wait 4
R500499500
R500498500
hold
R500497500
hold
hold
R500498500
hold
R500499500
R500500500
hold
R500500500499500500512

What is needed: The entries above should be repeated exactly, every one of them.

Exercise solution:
wait 4
R500499500
R500498500
hold
R500497500
hold
hold
R500498500
hold
R500499500
R500500500
hold
R500500500499500500512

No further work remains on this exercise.